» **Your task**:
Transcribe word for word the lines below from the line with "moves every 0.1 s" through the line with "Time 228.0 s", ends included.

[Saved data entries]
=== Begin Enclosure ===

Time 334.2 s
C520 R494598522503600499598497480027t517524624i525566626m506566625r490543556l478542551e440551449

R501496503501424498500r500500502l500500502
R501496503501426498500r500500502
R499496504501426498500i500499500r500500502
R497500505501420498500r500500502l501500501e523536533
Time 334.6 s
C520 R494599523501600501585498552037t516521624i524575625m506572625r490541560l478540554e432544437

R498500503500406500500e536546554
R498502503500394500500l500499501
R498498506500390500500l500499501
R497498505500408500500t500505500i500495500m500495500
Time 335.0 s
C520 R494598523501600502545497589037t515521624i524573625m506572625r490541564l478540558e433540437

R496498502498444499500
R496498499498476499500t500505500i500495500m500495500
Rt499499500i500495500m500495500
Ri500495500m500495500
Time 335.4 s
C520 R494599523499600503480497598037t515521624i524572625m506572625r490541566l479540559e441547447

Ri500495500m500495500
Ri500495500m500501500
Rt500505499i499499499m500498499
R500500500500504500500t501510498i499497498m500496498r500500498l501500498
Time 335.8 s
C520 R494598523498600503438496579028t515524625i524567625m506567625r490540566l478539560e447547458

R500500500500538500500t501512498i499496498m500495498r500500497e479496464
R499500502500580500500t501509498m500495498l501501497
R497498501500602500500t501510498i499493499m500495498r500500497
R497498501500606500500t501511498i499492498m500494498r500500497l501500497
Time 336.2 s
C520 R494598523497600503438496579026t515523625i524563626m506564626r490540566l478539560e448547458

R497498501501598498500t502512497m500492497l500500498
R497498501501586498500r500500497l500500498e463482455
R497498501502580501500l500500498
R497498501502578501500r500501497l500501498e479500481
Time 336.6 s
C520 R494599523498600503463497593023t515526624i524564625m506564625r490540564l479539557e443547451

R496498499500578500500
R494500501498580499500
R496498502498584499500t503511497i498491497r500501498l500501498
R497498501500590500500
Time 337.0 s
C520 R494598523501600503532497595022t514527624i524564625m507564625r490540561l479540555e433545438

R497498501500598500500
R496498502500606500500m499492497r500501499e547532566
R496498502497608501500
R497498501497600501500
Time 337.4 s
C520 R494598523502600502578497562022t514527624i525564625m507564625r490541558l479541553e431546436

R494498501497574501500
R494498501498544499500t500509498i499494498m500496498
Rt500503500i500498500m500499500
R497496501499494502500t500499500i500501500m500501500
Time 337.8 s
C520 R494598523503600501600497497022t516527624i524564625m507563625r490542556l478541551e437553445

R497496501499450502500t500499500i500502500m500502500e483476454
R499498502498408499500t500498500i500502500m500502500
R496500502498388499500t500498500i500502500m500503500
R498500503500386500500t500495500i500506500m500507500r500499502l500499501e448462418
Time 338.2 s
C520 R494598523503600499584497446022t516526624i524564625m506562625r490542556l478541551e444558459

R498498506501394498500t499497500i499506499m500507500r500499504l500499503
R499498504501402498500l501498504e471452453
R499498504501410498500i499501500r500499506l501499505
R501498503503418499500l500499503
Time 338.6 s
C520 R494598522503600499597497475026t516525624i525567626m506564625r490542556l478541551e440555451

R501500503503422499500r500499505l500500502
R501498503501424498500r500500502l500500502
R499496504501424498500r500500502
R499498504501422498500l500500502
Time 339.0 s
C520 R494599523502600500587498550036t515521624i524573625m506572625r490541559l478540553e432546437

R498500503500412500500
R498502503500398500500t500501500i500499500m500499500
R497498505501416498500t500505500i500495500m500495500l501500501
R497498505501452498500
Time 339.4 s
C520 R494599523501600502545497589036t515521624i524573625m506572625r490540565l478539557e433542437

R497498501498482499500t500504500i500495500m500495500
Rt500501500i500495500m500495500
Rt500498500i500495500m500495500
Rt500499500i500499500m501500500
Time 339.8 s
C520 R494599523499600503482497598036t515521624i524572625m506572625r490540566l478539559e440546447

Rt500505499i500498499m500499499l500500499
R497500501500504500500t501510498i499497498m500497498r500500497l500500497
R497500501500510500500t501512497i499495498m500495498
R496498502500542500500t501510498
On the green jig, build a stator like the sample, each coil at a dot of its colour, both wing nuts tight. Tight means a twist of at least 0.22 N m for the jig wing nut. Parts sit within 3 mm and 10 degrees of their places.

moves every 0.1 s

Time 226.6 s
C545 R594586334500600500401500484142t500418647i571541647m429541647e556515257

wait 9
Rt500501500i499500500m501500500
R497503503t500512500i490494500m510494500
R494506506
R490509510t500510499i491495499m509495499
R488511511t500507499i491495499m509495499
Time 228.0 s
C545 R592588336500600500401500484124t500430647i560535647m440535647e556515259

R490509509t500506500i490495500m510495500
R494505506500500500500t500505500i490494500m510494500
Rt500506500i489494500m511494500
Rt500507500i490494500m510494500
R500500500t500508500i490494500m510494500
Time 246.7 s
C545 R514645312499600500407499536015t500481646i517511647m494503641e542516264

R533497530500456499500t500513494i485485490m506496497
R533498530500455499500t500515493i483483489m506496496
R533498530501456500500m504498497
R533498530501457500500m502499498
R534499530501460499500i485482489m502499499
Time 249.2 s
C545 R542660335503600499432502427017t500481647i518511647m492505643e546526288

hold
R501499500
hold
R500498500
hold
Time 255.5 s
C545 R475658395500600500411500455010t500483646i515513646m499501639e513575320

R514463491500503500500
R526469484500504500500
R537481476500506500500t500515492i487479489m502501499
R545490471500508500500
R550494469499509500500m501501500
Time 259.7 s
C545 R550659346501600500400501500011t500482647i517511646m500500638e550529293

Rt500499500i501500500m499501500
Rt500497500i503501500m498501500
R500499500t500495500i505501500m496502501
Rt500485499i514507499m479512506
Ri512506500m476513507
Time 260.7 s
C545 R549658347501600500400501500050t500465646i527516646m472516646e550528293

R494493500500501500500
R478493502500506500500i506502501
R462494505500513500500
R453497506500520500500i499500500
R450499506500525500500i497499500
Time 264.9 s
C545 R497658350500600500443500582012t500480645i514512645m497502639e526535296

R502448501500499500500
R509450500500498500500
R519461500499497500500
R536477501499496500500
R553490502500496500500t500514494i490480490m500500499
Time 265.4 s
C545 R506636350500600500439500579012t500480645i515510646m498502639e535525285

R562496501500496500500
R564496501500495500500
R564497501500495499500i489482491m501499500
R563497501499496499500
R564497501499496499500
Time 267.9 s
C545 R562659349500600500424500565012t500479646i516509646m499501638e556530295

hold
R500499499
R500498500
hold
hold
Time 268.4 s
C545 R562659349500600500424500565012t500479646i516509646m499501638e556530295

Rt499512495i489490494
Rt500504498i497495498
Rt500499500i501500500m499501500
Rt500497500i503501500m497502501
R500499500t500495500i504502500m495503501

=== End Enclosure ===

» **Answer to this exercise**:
moves every 0.1 s

Time 226.6 s
C545 R594586334500600500401500484142t500418647i571541647m429541647e556515257

wait 9
Rt500501500i499500500m501500500
R497503503t500512500i490494500m510494500
R494506506
R490509510t500510499i491495499m509495499
R488511511t500507499i491495499m509495499
Time 228.0 s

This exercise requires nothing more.